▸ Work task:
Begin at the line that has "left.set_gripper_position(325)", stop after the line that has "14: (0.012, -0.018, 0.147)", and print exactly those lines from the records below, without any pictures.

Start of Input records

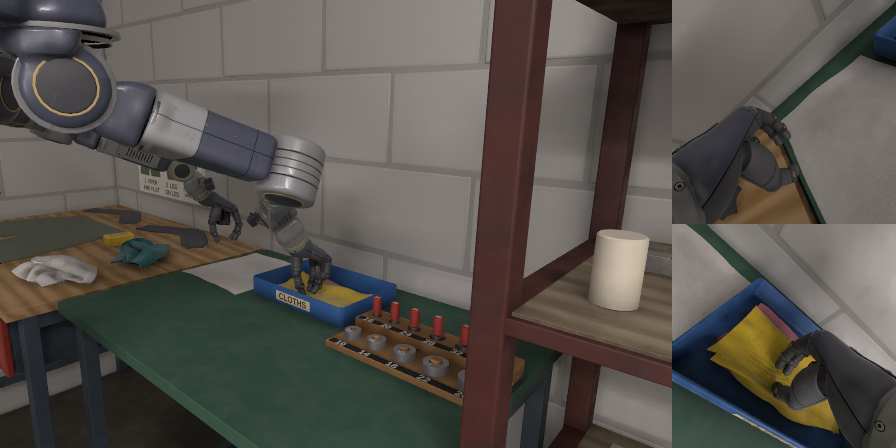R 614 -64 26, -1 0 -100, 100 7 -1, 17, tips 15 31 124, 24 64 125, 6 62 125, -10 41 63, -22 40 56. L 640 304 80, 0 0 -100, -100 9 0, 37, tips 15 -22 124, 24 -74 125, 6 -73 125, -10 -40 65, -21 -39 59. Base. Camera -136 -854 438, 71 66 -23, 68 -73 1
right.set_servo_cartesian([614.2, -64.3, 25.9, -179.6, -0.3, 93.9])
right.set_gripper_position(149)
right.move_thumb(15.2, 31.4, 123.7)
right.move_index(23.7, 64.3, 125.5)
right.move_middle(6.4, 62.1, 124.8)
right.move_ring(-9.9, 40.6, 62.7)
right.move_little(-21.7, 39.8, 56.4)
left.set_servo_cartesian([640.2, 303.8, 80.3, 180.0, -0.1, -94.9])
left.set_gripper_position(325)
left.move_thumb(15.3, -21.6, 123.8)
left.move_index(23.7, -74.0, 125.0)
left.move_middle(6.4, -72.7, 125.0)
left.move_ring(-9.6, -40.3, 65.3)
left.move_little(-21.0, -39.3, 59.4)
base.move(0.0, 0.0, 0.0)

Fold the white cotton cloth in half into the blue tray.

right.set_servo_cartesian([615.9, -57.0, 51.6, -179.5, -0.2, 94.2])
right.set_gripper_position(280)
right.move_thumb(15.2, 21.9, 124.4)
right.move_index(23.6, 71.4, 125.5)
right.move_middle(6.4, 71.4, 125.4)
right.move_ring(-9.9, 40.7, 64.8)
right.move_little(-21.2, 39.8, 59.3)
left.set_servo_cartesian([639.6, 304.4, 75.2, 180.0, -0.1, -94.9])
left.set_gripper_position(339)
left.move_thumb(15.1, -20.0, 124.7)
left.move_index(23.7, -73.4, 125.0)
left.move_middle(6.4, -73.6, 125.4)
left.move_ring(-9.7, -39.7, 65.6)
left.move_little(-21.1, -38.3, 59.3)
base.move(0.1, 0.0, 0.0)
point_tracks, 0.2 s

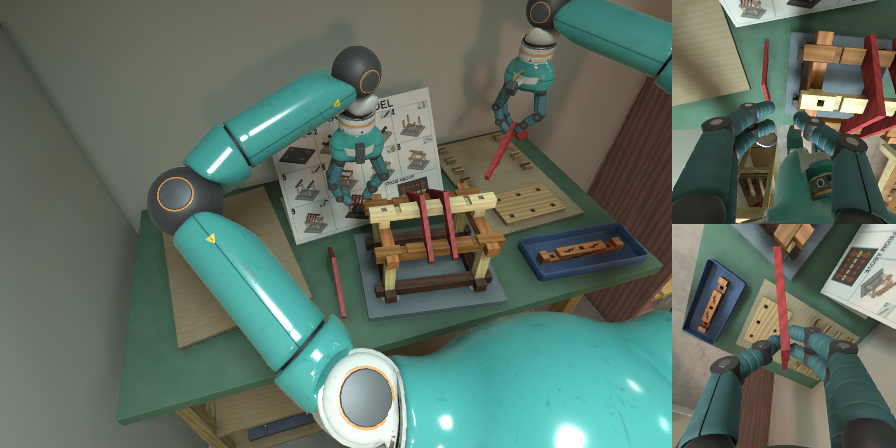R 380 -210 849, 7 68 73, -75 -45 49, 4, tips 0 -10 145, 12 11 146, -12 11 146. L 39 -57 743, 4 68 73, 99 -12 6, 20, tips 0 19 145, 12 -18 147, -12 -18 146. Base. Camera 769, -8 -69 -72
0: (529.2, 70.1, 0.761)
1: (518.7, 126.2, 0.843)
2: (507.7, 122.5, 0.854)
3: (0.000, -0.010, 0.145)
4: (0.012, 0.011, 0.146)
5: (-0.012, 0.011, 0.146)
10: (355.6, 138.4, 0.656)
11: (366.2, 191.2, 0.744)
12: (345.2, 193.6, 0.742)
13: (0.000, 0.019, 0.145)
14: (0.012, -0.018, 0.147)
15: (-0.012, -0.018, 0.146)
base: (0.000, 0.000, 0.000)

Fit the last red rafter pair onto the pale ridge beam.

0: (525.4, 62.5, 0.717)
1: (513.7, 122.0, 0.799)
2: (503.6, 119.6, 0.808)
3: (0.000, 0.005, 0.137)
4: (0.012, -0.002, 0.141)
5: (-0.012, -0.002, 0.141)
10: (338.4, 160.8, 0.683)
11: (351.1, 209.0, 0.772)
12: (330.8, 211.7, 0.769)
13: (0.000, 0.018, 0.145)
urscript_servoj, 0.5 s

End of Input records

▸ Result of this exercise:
left.set_gripper_position(325)
left.move_thumb(15.3, -21.6, 123.8)
left.move_index(23.7, -74.0, 125.0)
left.move_middle(6.4, -72.7, 125.0)
left.move_ring(-9.6, -40.3, 65.3)
left.move_little(-21.0, -39.3, 59.4)
base.move(0.0, 0.0, 0.0)

Fold the white cotton cloth in half into the blue tray.

right.set_servo_cartesian([615.9, -57.0, 51.6, -179.5, -0.2, 94.2])
right.set_gripper_position(280)
right.move_thumb(15.2, 21.9, 124.4)
right.move_index(23.6, 71.4, 125.5)
right.move_middle(6.4, 71.4, 125.4)
right.move_ring(-9.9, 40.7, 64.8)
right.move_little(-21.2, 39.8, 59.3)
left.set_servo_cartesian([639.6, 304.4, 75.2, 180.0, -0.1, -94.9])
left.set_gripper_position(339)
left.move_thumb(15.1, -20.0, 124.7)
left.move_index(23.7, -73.4, 125.0)
left.move_middle(6.4, -73.6, 125.4)
left.move_ring(-9.7, -39.7, 65.6)
left.move_little(-21.1, -38.3, 59.3)
base.move(0.1, 0.0, 0.0)
point_tracks, 0.2 s

R 380 -210 849, 7 68 73, -75 -45 49, 4, tips 0 -10 145, 12 11 146, -12 11 146. L 39 -57 743, 4 68 73, 99 -12 6, 20, tips 0 19 145, 12 -18 147, -12 -18 146. Base. Camera 769, -8 -69 -72
0: (529.2, 70.1, 0.761)
1: (518.7, 126.2, 0.843)
2: (507.7, 122.5, 0.854)
3: (0.000, -0.010, 0.145)
4: (0.012, 0.011, 0.146)
5: (-0.012, 0.011, 0.146)
10: (355.6, 138.4, 0.656)
11: (366.2, 191.2, 0.744)
12: (345.2, 193.6, 0.742)
13: (0.000, 0.019, 0.145)
14: (0.012, -0.018, 0.147)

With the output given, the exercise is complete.